Constellation design theory has been studied extensively. However, analysis of longitude-dependent perturbation effects on inter-satellite distance drift has not received much attention. In addition to oblateness-related perturbations, sectoral and tesseral perturbations are non-negligible for low Earth orbits, due to their effect on inter-satellite distance evolution. This paper introduces the idea of reducing the tesseral/sectoral relative drift by including these perturbations in the short-periodic correction of the mean elements. An analytical expression of the correction is derived based on the Lie transform theory.
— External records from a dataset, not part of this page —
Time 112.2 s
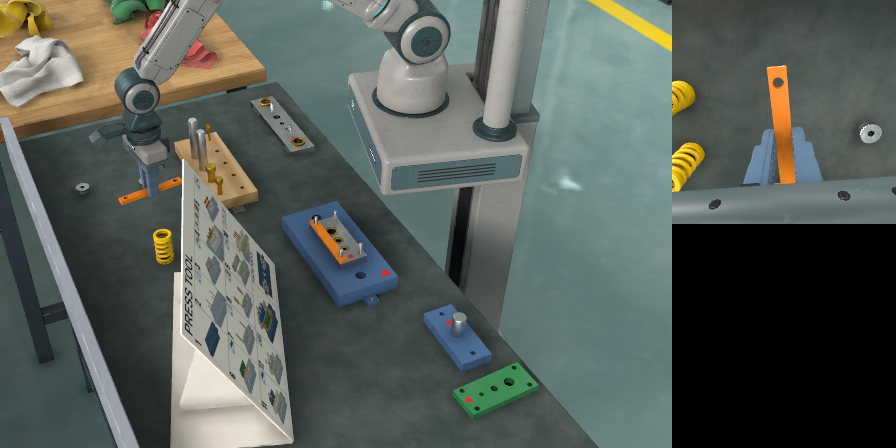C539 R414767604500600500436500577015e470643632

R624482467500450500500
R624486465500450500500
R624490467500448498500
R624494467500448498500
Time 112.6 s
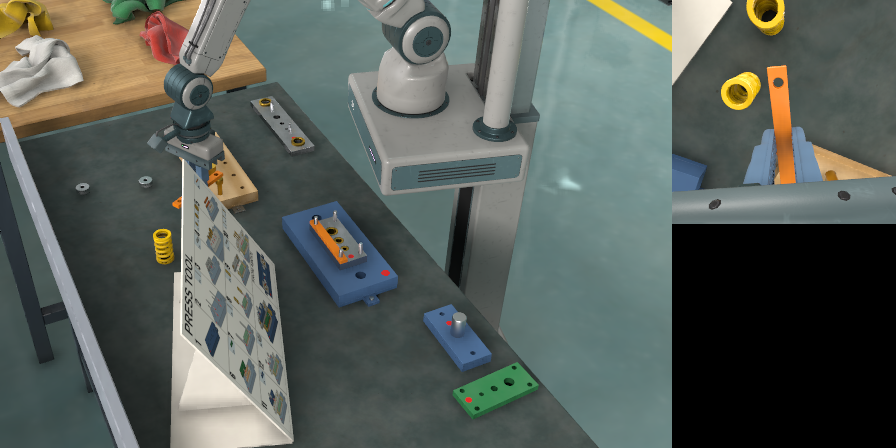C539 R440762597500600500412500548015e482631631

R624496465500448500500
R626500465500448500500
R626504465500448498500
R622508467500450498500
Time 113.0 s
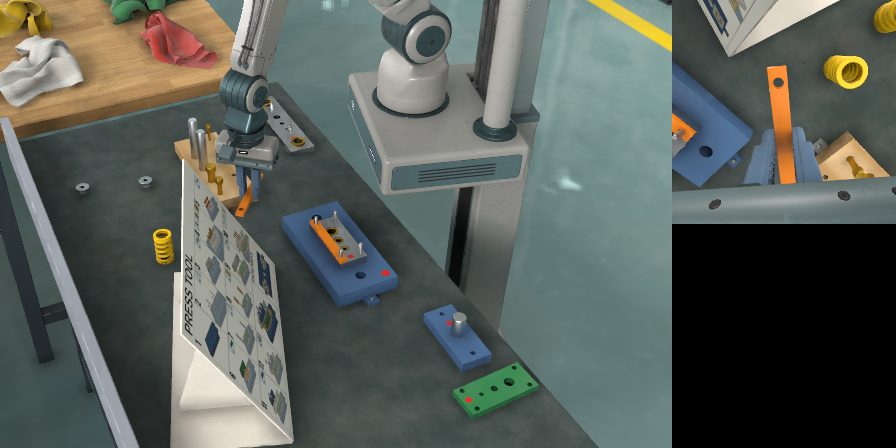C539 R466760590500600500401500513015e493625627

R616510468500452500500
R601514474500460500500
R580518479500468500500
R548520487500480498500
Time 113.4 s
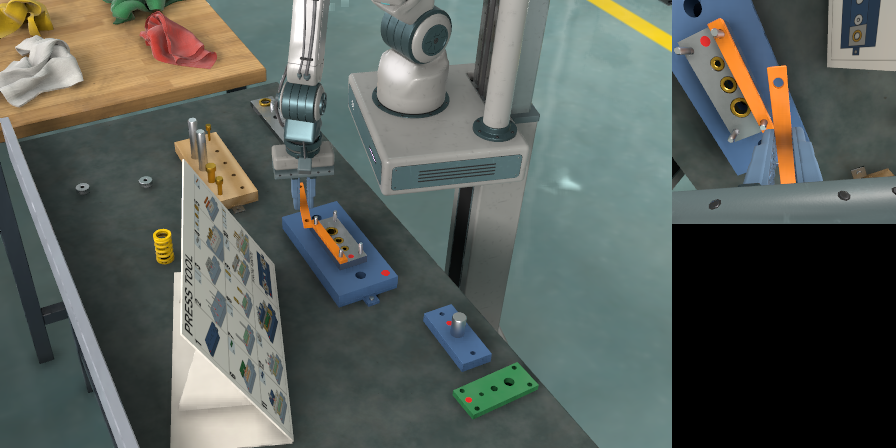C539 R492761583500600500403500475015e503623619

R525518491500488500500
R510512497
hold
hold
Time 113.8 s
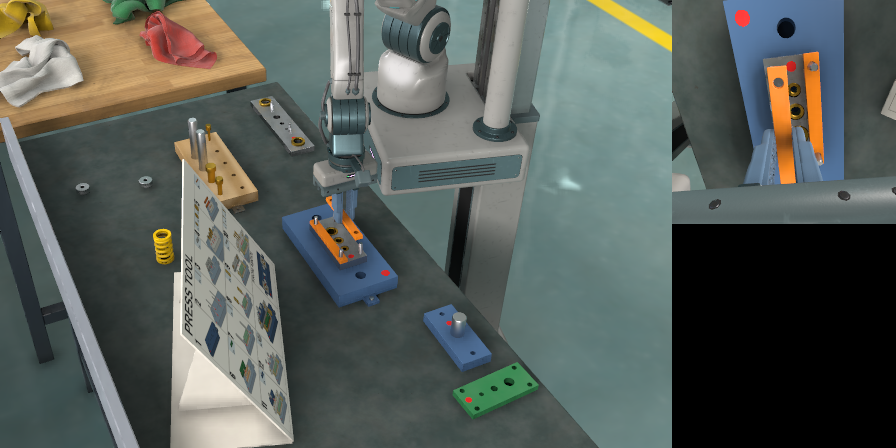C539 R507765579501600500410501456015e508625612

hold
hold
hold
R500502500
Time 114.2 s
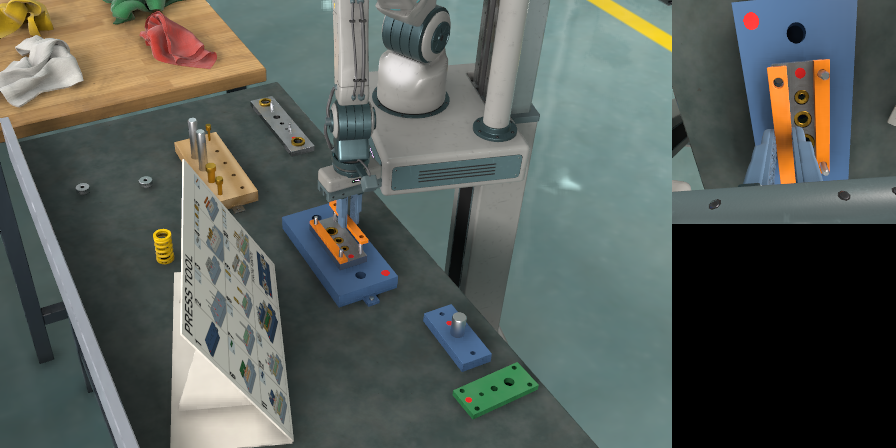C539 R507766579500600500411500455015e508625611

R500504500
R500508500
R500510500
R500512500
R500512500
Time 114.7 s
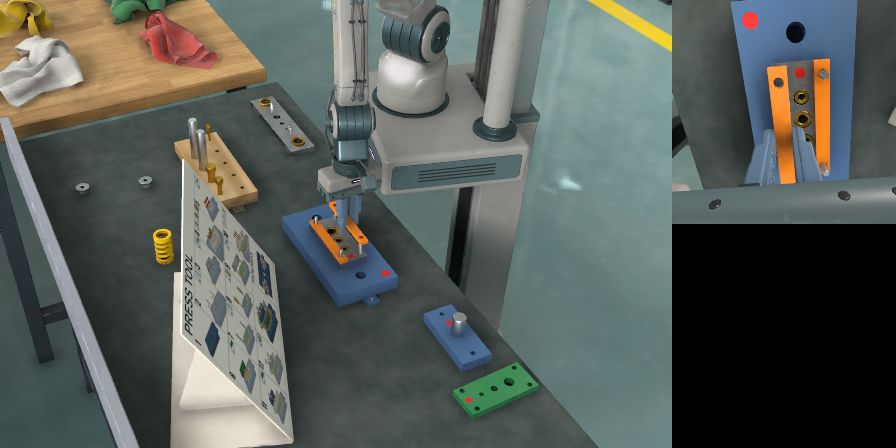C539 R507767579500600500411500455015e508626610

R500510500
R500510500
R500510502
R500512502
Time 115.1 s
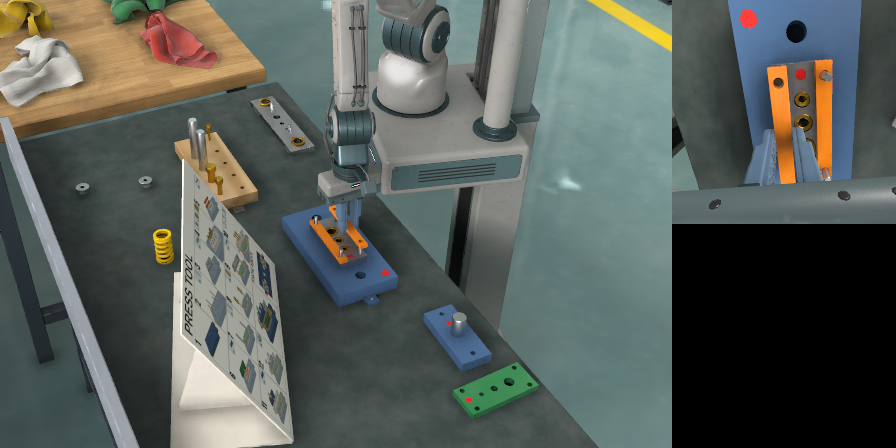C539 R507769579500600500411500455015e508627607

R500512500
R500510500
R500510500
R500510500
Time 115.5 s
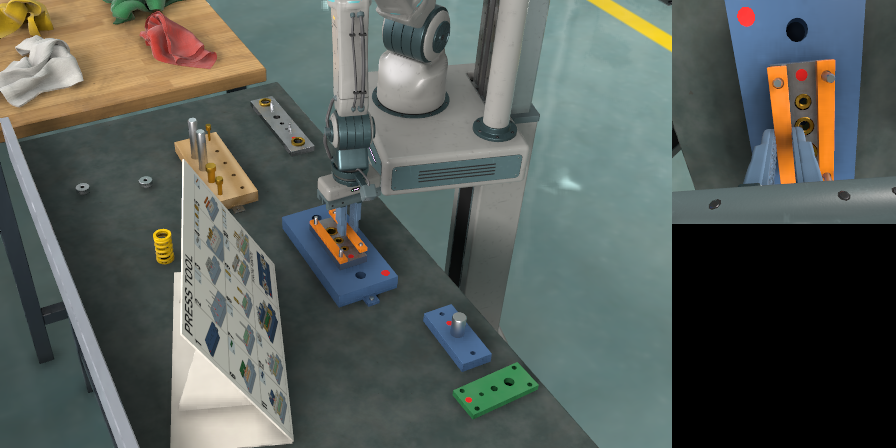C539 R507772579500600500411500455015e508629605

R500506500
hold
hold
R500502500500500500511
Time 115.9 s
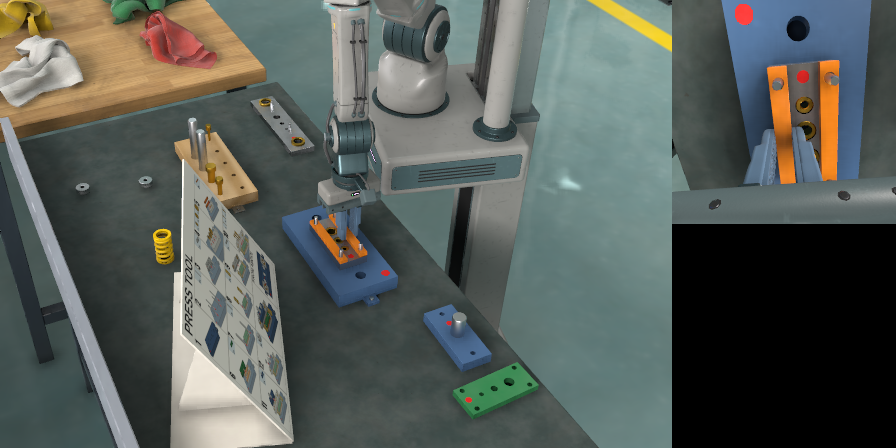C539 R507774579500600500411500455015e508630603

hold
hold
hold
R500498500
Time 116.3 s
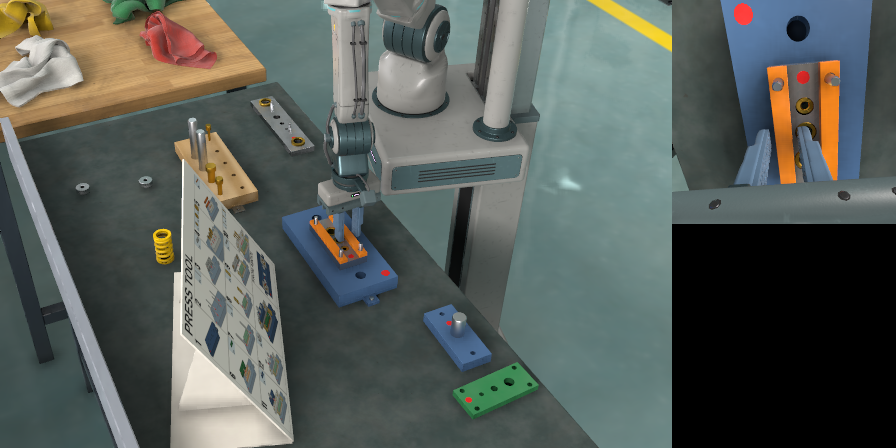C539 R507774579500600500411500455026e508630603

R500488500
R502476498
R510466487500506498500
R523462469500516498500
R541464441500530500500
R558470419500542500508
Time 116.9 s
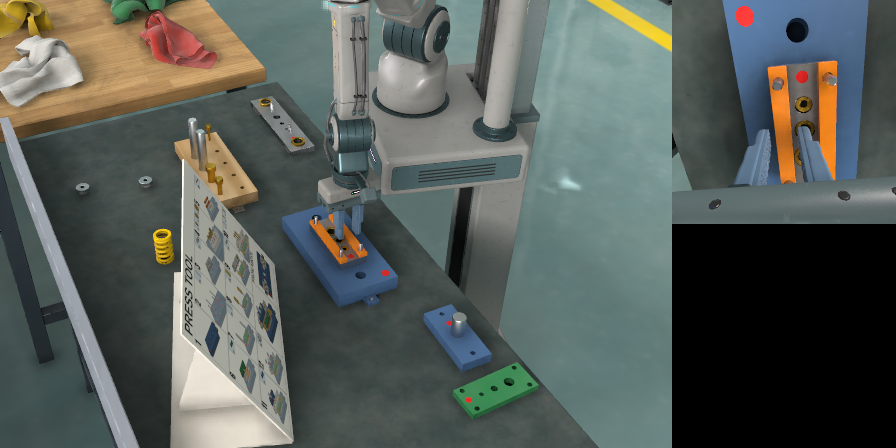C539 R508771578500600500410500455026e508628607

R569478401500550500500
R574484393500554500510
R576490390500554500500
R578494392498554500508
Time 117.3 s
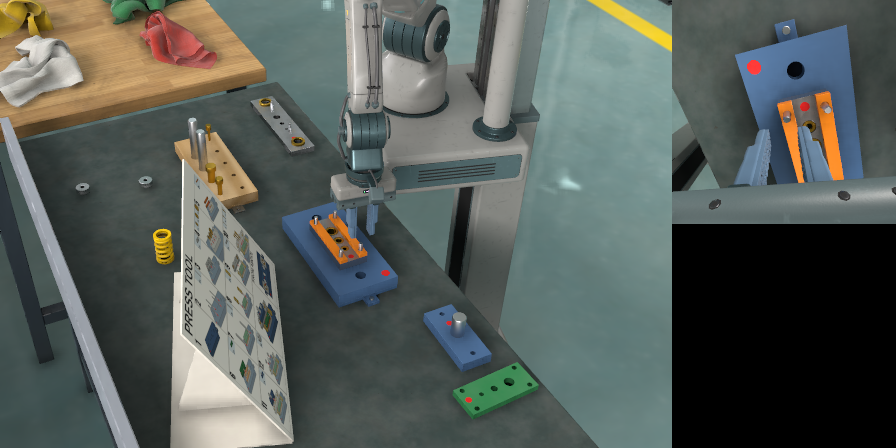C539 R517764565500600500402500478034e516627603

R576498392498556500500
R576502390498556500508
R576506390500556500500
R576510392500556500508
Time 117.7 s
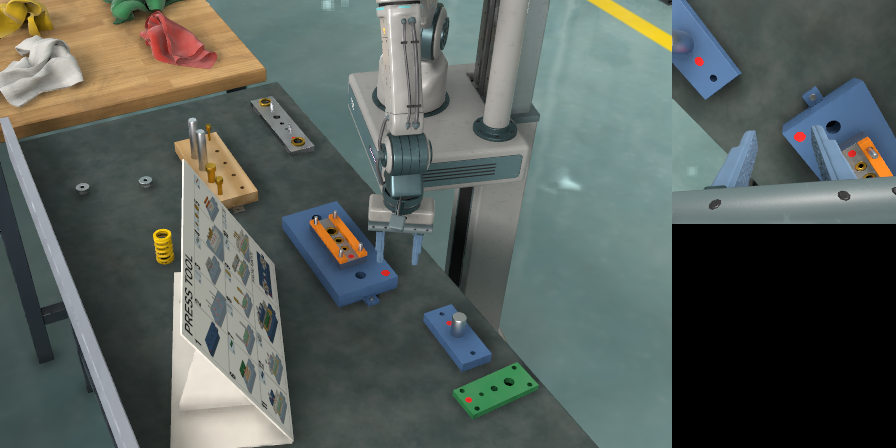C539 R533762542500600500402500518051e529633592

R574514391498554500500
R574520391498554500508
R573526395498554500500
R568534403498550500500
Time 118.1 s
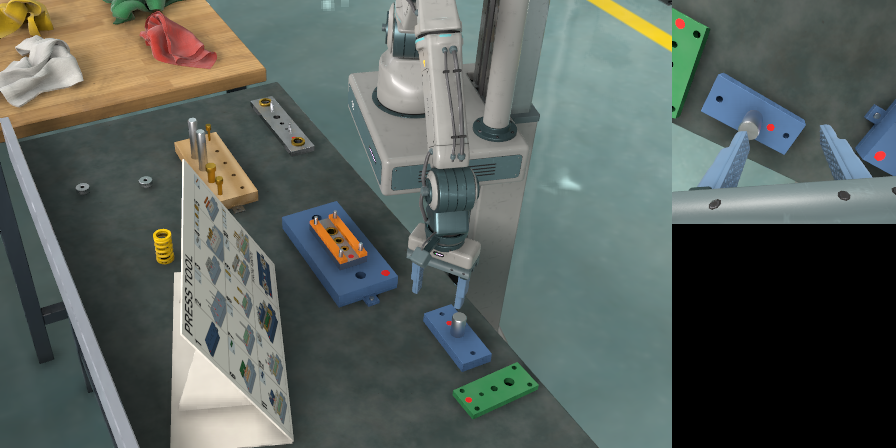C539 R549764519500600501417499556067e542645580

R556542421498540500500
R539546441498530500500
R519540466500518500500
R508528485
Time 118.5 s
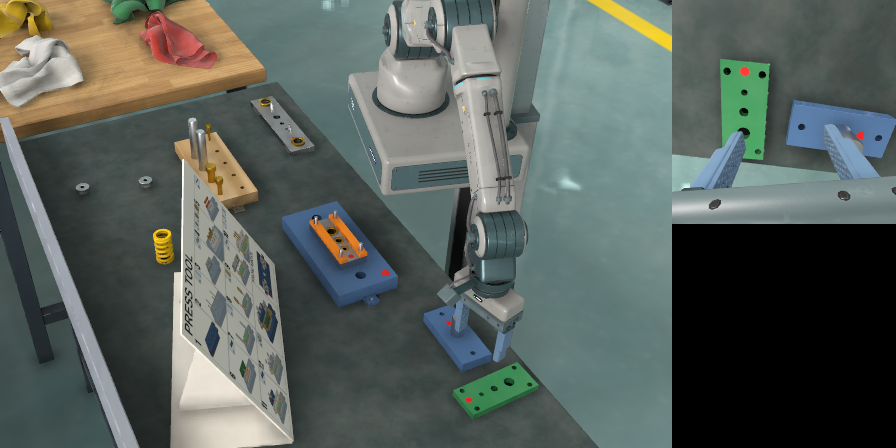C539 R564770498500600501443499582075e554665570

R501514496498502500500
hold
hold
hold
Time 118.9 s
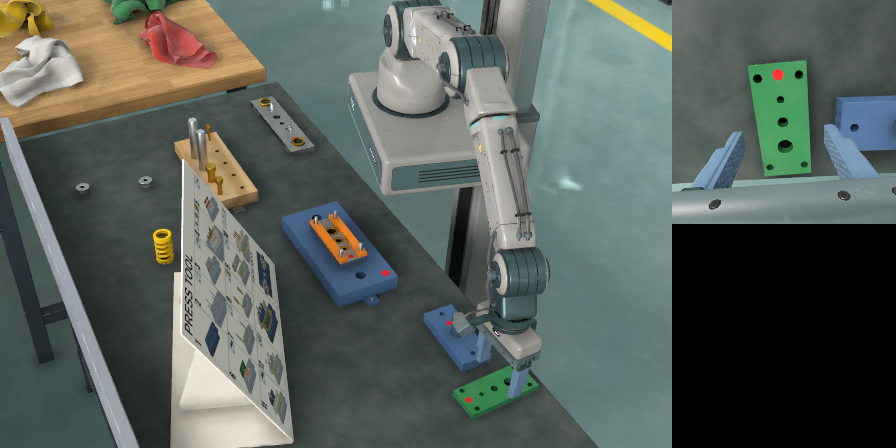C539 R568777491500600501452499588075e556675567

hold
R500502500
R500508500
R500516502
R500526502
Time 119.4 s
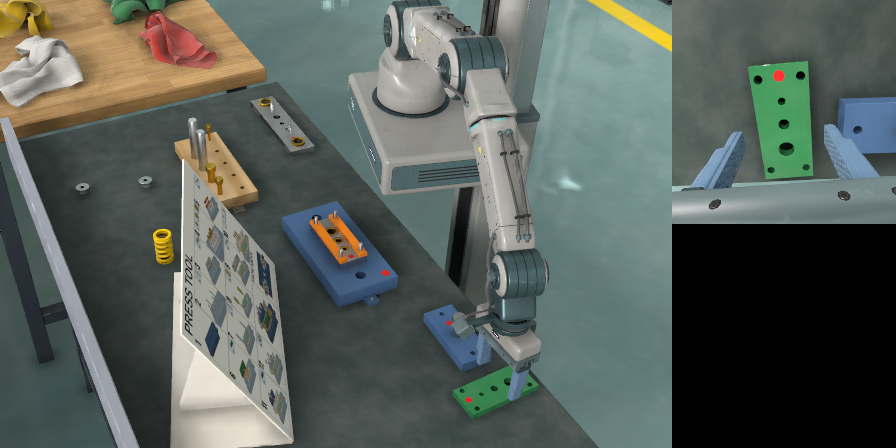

Different from previous works, the ratio between the Earth rotation rate and the satellite’s mean motion is chosen as the small parameter in the Lie theory formulation. The independent variables of the generating-function-related partial differential equations can be reduced to a single variable when using this small parameter. Numerical simulations validate that the sectoral and tesseral effects on the inter-satellite distance drift in satellite constellations can be mitigated by using the proposed correction of the mean elements.

星座设计理论已被广泛研究。然而，经度相关摄动对卫星间距离漂移的影响的分析并未引起足够的重视。除了与扁率有关的扰动外，扇形和陆地扰动对于低地球轨道也是不可忽略的，因为它们对卫星间距离的演化有影响。本文介绍了通过将这些扰动包括在均值元素的短周期校正中来减少阶跃/部门相对漂移的想法。根据李变换理论得出校正的解析表达式。与以前的工作不同，在Lie理论公式中，将地球自转速度与卫星平均运动之比选作小参数。使用此小参数时，可以将与生成函数相关的偏微分方程的自变量简化为单个变量。数值模拟证实，通过使用所提出的均值校正，可以减轻对卫星星座中卫星间距离漂移的扇形和陆地影响。